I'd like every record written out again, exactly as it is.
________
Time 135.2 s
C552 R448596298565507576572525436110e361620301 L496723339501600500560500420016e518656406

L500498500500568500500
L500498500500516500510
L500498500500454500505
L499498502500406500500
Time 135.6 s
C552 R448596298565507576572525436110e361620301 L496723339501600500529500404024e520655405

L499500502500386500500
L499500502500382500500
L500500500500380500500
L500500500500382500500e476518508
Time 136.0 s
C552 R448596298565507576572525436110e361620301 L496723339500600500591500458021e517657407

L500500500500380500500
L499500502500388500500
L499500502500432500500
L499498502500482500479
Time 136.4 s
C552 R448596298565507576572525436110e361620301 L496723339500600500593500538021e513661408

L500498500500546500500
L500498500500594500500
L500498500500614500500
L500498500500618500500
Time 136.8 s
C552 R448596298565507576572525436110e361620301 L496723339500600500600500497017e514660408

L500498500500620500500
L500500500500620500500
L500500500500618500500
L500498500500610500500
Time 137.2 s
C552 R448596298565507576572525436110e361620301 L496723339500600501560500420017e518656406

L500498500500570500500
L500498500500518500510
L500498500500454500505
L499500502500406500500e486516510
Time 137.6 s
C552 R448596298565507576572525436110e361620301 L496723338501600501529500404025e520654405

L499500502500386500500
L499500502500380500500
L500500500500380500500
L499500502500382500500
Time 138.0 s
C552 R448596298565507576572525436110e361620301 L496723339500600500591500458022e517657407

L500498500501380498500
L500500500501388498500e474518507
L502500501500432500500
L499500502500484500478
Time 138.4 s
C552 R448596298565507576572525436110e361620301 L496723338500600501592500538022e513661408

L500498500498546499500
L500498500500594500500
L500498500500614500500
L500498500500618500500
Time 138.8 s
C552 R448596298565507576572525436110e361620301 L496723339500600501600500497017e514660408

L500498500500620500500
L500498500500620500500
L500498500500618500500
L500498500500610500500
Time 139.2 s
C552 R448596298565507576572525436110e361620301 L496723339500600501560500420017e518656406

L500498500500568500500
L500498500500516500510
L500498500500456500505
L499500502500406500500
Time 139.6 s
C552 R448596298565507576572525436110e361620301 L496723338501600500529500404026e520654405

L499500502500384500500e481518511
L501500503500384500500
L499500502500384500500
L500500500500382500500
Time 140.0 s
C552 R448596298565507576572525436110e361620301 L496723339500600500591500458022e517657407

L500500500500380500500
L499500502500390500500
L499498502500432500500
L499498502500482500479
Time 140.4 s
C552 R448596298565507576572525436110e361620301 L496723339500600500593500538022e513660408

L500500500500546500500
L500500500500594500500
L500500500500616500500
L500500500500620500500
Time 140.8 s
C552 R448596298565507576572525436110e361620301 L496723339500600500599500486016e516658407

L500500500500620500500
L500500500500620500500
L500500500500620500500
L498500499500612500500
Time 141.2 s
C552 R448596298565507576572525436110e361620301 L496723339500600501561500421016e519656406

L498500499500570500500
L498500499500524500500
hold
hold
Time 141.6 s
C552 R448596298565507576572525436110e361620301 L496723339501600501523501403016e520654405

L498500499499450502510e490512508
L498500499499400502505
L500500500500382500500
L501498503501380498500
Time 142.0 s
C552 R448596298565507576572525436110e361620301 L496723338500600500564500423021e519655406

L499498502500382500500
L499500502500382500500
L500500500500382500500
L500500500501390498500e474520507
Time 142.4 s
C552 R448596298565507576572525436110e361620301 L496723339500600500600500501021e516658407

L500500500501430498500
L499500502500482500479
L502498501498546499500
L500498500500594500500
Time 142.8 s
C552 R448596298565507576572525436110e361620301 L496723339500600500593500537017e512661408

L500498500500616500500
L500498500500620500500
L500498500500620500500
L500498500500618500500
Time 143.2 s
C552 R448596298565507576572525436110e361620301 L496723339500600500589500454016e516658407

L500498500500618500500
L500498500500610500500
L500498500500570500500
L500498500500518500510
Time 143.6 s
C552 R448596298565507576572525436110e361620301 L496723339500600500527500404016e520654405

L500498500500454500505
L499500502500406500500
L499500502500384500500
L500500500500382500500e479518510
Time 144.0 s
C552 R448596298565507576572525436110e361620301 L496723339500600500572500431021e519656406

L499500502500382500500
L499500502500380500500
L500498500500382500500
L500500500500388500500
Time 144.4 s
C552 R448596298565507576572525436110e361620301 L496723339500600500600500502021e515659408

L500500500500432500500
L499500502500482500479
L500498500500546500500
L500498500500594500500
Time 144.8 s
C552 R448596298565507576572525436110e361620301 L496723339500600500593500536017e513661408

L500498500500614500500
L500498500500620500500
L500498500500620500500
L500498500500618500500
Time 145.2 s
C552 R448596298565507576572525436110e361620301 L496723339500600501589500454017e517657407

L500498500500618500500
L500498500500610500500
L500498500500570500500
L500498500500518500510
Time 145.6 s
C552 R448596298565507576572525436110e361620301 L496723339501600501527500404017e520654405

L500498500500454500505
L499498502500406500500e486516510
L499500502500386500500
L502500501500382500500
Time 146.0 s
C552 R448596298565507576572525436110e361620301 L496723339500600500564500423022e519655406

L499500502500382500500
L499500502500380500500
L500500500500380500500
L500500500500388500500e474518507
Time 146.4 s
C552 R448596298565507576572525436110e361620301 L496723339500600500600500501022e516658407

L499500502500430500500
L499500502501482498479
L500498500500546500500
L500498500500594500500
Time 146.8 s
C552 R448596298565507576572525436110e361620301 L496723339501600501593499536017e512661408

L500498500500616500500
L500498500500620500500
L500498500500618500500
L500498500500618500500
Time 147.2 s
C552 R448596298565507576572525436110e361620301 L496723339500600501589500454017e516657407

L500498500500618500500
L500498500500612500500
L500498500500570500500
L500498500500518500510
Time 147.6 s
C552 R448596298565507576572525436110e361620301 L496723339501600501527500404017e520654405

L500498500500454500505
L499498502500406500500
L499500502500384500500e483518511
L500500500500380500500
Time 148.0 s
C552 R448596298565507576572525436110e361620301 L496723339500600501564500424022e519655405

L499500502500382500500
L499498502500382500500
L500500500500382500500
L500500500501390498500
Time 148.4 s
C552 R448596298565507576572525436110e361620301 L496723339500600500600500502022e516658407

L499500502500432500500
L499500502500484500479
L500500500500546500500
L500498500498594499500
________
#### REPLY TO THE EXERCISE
Time 135.2 s
C552 R448596298565507576572525436110e361620301 L496723339501600500560500420016e518656406

L500498500500568500500
L500498500500516500510
L500498500500454500505
L499498502500406500500
Time 135.6 s
C552 R448596298565507576572525436110e361620301 L496723339501600500529500404024e520655405

L499500502500386500500
L499500502500382500500
L500500500500380500500
L500500500500382500500e476518508
Time 136.0 s
C552 R448596298565507576572525436110e361620301 L496723339500600500591500458021e517657407

L500500500500380500500
L499500502500388500500
L499500502500432500500
L499498502500482500479
Time 136.4 s
C552 R448596298565507576572525436110e361620301 L496723339500600500593500538021e513661408

L500498500500546500500
L500498500500594500500
L500498500500614500500
L500498500500618500500
Time 136.8 s
C552 R448596298565507576572525436110e361620301 L496723339500600500600500497017e514660408

L500498500500620500500
L500500500500620500500
L500500500500618500500
L500498500500610500500
Time 137.2 s
C552 R448596298565507576572525436110e361620301 L496723339500600501560500420017e518656406

L500498500500570500500
L500498500500518500510
L500498500500454500505
L499500502500406500500e486516510
Time 137.6 s
C552 R448596298565507576572525436110e361620301 L496723338501600501529500404025e520654405

L499500502500386500500
L499500502500380500500
L500500500500380500500
L499500502500382500500
Time 138.0 s
C552 R448596298565507576572525436110e361620301 L496723339500600500591500458022e517657407

L500498500501380498500
L500500500501388498500e474518507
L502500501500432500500
L499500502500484500478
Time 138.4 s
C552 R448596298565507576572525436110e361620301 L496723338500600501592500538022e513661408

L500498500498546499500
L500498500500594500500
L500498500500614500500
L500498500500618500500
Time 138.8 s
C552 R448596298565507576572525436110e361620301 L496723339500600501600500497017e514660408

L500498500500620500500
L500498500500620500500
L500498500500618500500
L500498500500610500500
Time 139.2 s
C552 R448596298565507576572525436110e361620301 L496723339500600501560500420017e518656406

L500498500500568500500
L500498500500516500510
L500498500500456500505
L499500502500406500500
Time 139.6 s
C552 R448596298565507576572525436110e361620301 L496723338501600500529500404026e520654405

L499500502500384500500e481518511
L501500503500384500500
L499500502500384500500
L500500500500382500500
Time 140.0 s
C552 R448596298565507576572525436110e361620301 L496723339500600500591500458022e517657407

L500500500500380500500
L499500502500390500500
L499498502500432500500
L499498502500482500479
Time 140.4 s
C552 R448596298565507576572525436110e361620301 L496723339500600500593500538022e513660408

L500500500500546500500
L500500500500594500500
L500500500500616500500
L500500500500620500500
Time 140.8 s
C552 R448596298565507576572525436110e361620301 L496723339500600500599500486016e516658407

L500500500500620500500
L500500500500620500500
L500500500500620500500
L498500499500612500500
Time 141.2 s
C552 R448596298565507576572525436110e361620301 L496723339500600501561500421016e519656406

L498500499500570500500
L498500499500524500500
hold
hold
Time 141.6 s
C552 R448596298565507576572525436110e361620301 L496723339501600501523501403016e520654405

L498500499499450502510e490512508
L498500499499400502505
L500500500500382500500
L501498503501380498500
Time 142.0 s
C552 R448596298565507576572525436110e361620301 L496723338500600500564500423021e519655406

L499498502500382500500
L499500502500382500500
L500500500500382500500
L500500500501390498500e474520507
Time 142.4 s
C552 R448596298565507576572525436110e361620301 L496723339500600500600500501021e516658407

L500500500501430498500
L499500502500482500479
L502498501498546499500
L500498500500594500500
Time 142.8 s
C552 R448596298565507576572525436110e361620301 L496723339500600500593500537017e512661408

L500498500500616500500
L500498500500620500500
L500498500500620500500
L500498500500618500500
Time 143.2 s
C552 R448596298565507576572525436110e361620301 L496723339500600500589500454016e516658407

L500498500500618500500
L500498500500610500500
L500498500500570500500
L500498500500518500510
Time 143.6 s
C552 R448596298565507576572525436110e361620301 L496723339500600500527500404016e520654405

L500498500500454500505
L499500502500406500500
L499500502500384500500
L500500500500382500500e479518510
Time 144.0 s
C552 R448596298565507576572525436110e361620301 L496723339500600500572500431021e519656406

L499500502500382500500
L499500502500380500500
L500498500500382500500
L500500500500388500500
Time 144.4 s
C552 R448596298565507576572525436110e361620301 L496723339500600500600500502021e515659408

L500500500500432500500
L499500502500482500479
L500498500500546500500
L500498500500594500500
Time 144.8 s
C552 R448596298565507576572525436110e361620301 L496723339500600500593500536017e513661408

L500498500500614500500
L500498500500620500500
L500498500500620500500
L500498500500618500500
Time 145.2 s
C552 R448596298565507576572525436110e361620301 L496723339500600501589500454017e517657407

L500498500500618500500
L500498500500610500500
L500498500500570500500
L500498500500518500510
Time 145.6 s
C552 R448596298565507576572525436110e361620301 L496723339501600501527500404017e520654405

L500498500500454500505
L499498502500406500500e486516510
L499500502500386500500
L502500501500382500500
Time 146.0 s
C552 R448596298565507576572525436110e361620301 L496723339500600500564500423022e519655406

L499500502500382500500
L499500502500380500500
L500500500500380500500
L500500500500388500500e474518507
Time 146.4 s
C552 R448596298565507576572525436110e361620301 L496723339500600500600500501022e516658407

L499500502500430500500
L499500502501482498479
L500498500500546500500
L500498500500594500500
Time 146.8 s
C552 R448596298565507576572525436110e361620301 L496723339501600501593499536017e512661408

L500498500500616500500
L500498500500620500500
L500498500500618500500
L500498500500618500500
Time 147.2 s
C552 R448596298565507576572525436110e361620301 L496723339500600501589500454017e516657407

L500498500500618500500
L500498500500612500500
L500498500500570500500
L500498500500518500510
Time 147.6 s
C552 R448596298565507576572525436110e361620301 L496723339501600501527500404017e520654405

L500498500500454500505
L499498502500406500500
L499500502500384500500e483518511
L500500500500380500500
Time 148.0 s
C552 R448596298565507576572525436110e361620301 L496723339500600501564500424022e519655405

L499500502500382500500
L499498502500382500500
L500500500500382500500
L500500500501390498500
Time 148.4 s
C552 R448596298565507576572525436110e361620301 L496723339500600500600500502022e516658407

L499500502500432500500
L499500502500484500479
L500500500500546500500
L500498500498594499500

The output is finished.